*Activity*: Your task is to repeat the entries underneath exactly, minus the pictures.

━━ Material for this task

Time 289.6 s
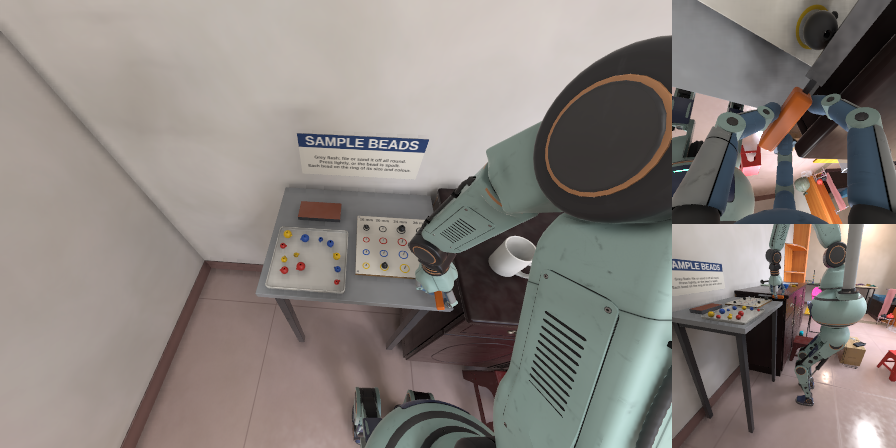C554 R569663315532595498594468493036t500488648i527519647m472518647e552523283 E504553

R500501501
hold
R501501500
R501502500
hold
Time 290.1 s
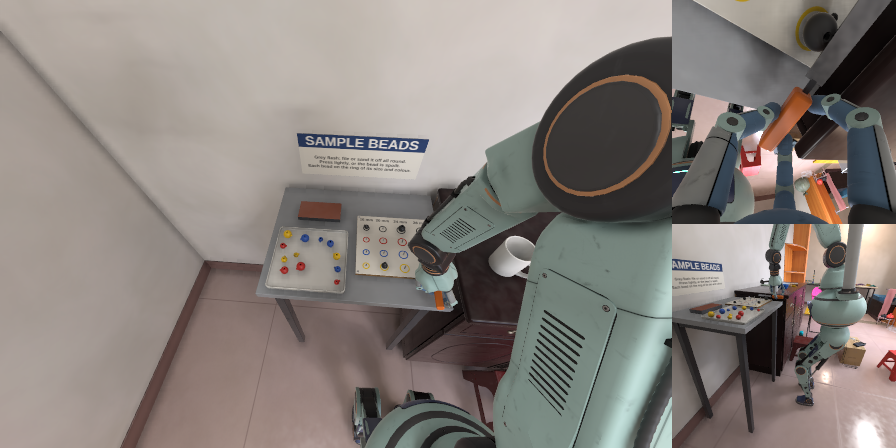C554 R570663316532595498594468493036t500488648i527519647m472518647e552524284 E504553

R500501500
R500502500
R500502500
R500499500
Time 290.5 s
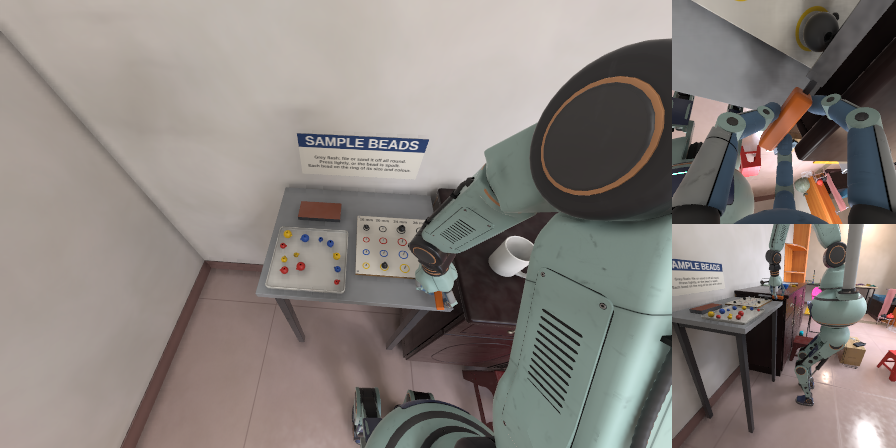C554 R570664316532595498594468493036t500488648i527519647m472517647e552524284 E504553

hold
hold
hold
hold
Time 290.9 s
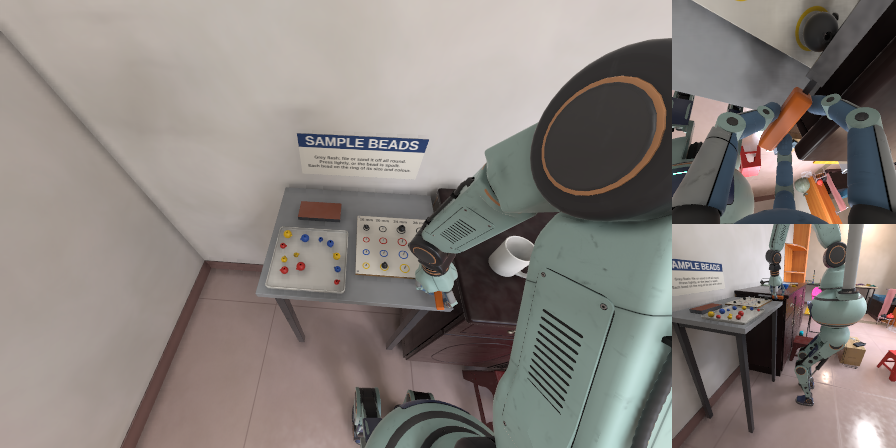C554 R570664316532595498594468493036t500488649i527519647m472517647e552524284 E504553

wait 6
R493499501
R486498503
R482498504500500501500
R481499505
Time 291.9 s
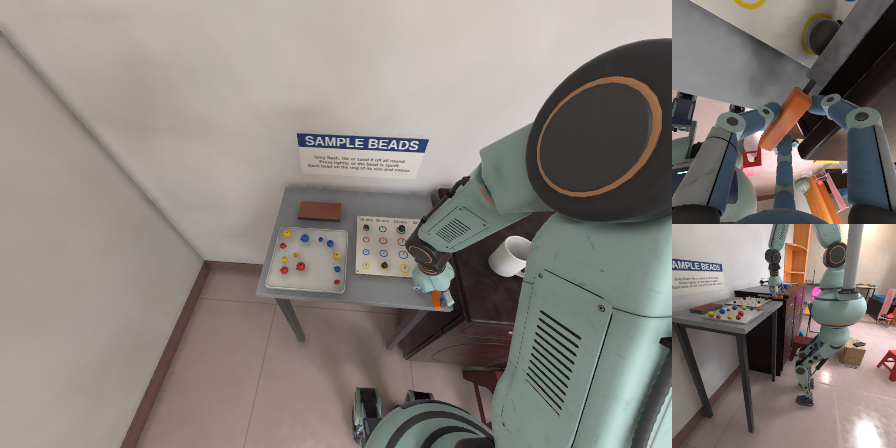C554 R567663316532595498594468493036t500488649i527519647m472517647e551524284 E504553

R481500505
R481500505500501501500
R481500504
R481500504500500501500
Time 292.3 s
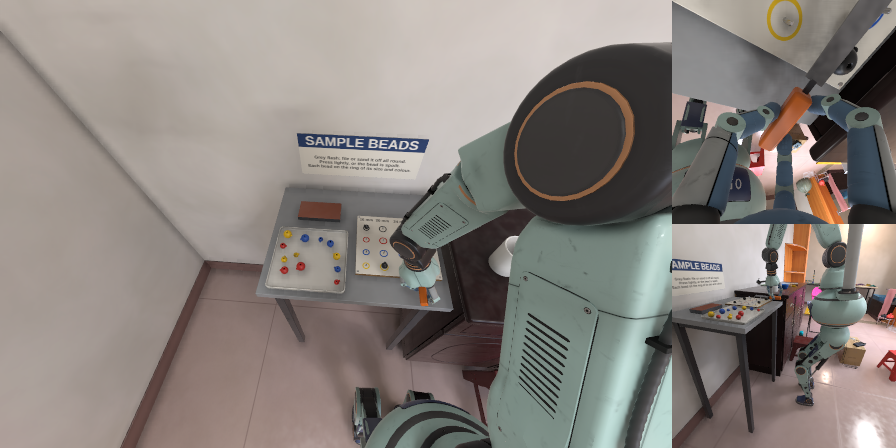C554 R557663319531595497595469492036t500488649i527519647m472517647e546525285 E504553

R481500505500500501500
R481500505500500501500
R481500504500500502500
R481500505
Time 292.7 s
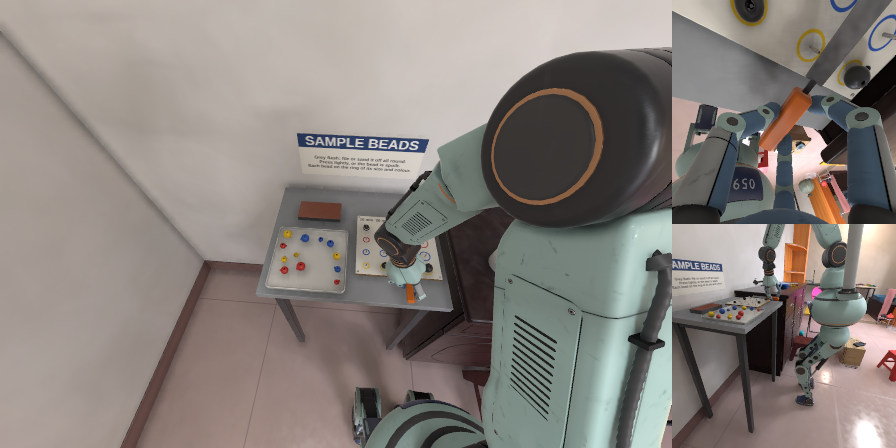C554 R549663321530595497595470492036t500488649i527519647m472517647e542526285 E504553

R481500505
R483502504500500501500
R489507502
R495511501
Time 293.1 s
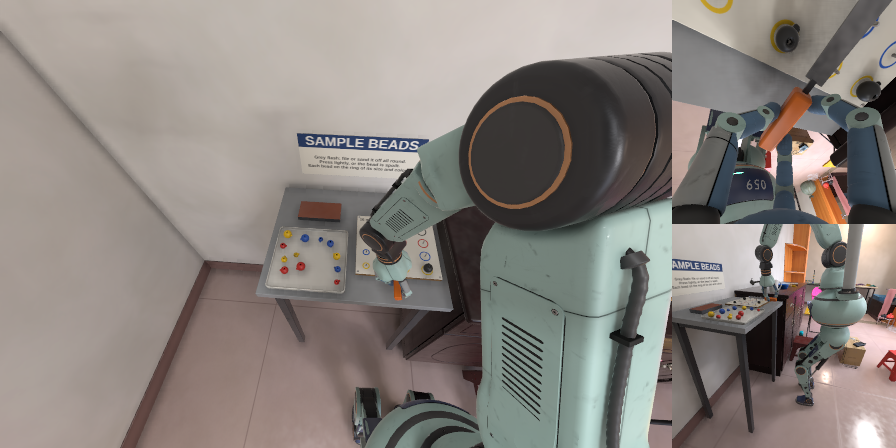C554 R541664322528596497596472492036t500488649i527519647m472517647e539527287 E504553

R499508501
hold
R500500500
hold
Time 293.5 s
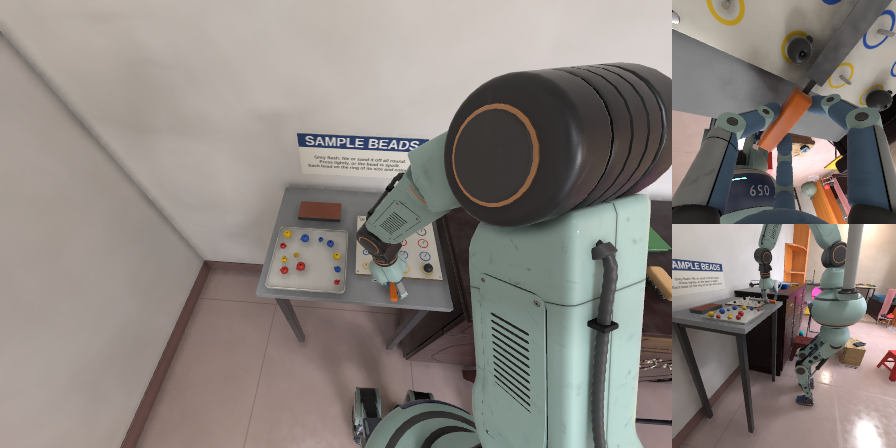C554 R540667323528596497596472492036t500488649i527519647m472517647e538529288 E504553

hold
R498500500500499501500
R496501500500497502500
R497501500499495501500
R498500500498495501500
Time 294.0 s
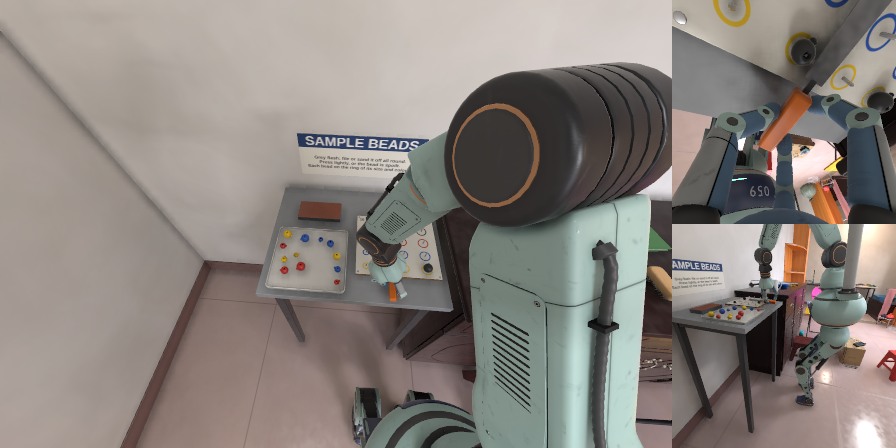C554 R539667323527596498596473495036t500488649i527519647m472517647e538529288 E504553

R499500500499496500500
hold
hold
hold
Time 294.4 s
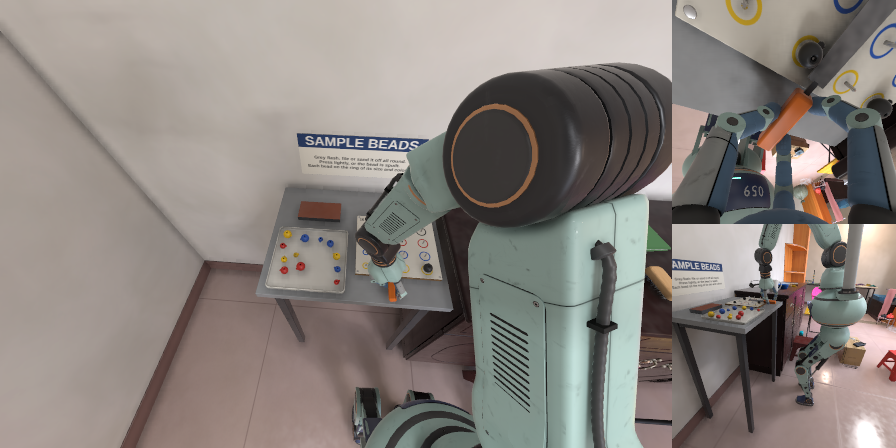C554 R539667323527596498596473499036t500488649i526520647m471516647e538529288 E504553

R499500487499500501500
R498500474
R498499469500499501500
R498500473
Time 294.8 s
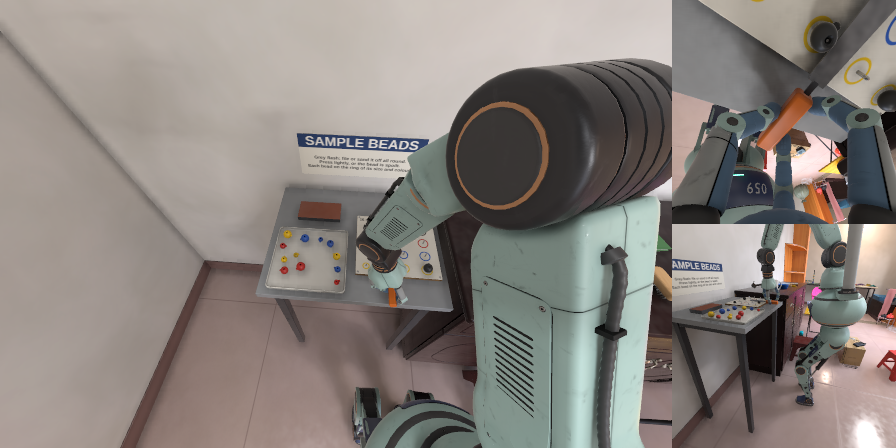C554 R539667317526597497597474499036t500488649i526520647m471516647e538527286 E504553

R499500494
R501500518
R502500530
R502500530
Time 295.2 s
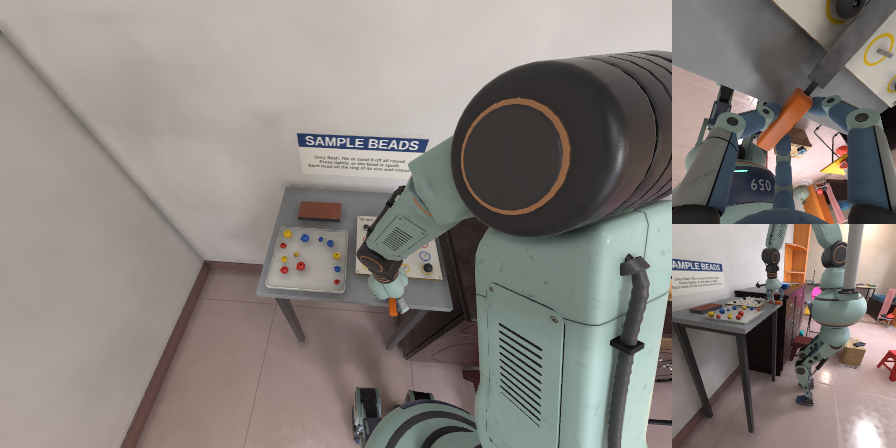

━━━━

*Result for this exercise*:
Time 289.6 s
C554 R569663315532595498594468493036t500488648i527519647m472518647e552523283 E504553

R500501501
hold
R501501500
R501502500
hold
Time 290.1 s
C554 R570663316532595498594468493036t500488648i527519647m472518647e552524284 E504553

R500501500
R500502500
R500502500
R500499500
Time 290.5 s
C554 R570664316532595498594468493036t500488648i527519647m472517647e552524284 E504553

hold
hold
hold
hold
Time 290.9 s
C554 R570664316532595498594468493036t500488649i527519647m472517647e552524284 E504553

wait 6
R493499501
R486498503
R482498504500500501500
R481499505
Time 291.9 s
C554 R567663316532595498594468493036t500488649i527519647m472517647e551524284 E504553

R481500505
R481500505500501501500
R481500504
R481500504500500501500
Time 292.3 s
C554 R557663319531595497595469492036t500488649i527519647m472517647e546525285 E504553

R481500505500500501500
R481500505500500501500
R481500504500500502500
R481500505
Time 292.7 s
C554 R549663321530595497595470492036t500488649i527519647m472517647e542526285 E504553

R481500505
R483502504500500501500
R489507502
R495511501
Time 293.1 s
C554 R541664322528596497596472492036t500488649i527519647m472517647e539527287 E504553

R499508501
hold
R500500500
hold
Time 293.5 s
C554 R540667323528596497596472492036t500488649i527519647m472517647e538529288 E504553

hold
R498500500500499501500
R496501500500497502500
R497501500499495501500
R498500500498495501500
Time 294.0 s
C554 R539667323527596498596473495036t500488649i527519647m472517647e538529288 E504553

R499500500499496500500
hold
hold
hold
Time 294.4 s
C554 R539667323527596498596473499036t500488649i526520647m471516647e538529288 E504553

R499500487499500501500
R498500474
R498499469500499501500
R498500473
Time 294.8 s
C554 R539667317526597497597474499036t500488649i526520647m471516647e538527286 E504553

R499500494
R501500518
R502500530
R502500530
Time 295.2 s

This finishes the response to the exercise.